Collect Statistics in Teradata – Part 2
Collect Statistics in Teradata – The Evaluation
After collecting on every combination considered necessary and helpful, you can check the result of the collected statistics on a table by looking at
- the time it took to collect and the then prevailing circumstances
- the collection results
If the collection took longer than expected under normal or even ideal conditions, keep that in mind when you come to maintenance and scheduling. Else, keep it simple and keep up the collect combination, especially if the table is tiny and all is just a matter of seconds.
If there are collect combinations whose result sets are very close, this is an indicator that some of them do not give any surplus information on the table content.

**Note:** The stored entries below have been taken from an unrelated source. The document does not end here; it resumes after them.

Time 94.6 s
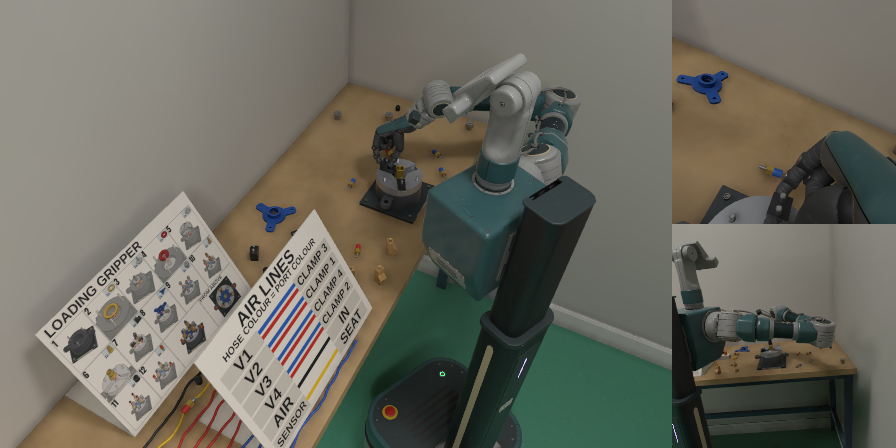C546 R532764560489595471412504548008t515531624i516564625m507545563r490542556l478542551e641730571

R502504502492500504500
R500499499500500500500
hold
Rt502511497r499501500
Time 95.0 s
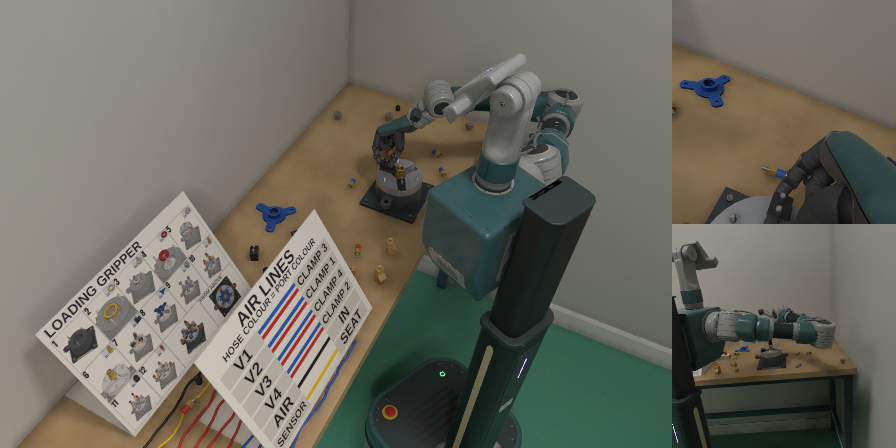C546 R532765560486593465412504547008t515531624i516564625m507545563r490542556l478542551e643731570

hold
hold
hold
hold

Look at this extract from a series of collect combinations:
14/03/10 09:01:35 462,452,442 L_ID,C_DT
14/03/10 09:02:48 462,455,048 L_ID,C_DT,CLASS
L_ID and C_DT amount to 462,452,442 distinct combinations under full sampling (of that later). Adding CLASS results in the almost the same set of combinations. So there must be one and only one CLASS for almost every combination of L_ID and C_DT. Collecting on the triple adds no value as we are almost down to every single row based on L_ID and C_DT alone. We can remove this combination from our collect combinations and so save some time and resources in the future.
There is still an advantage in such an “over-collection”: if the result comes as a surprise, it can be the one trigger that starts a data quality investigation earning you the fame of being the one who found it first!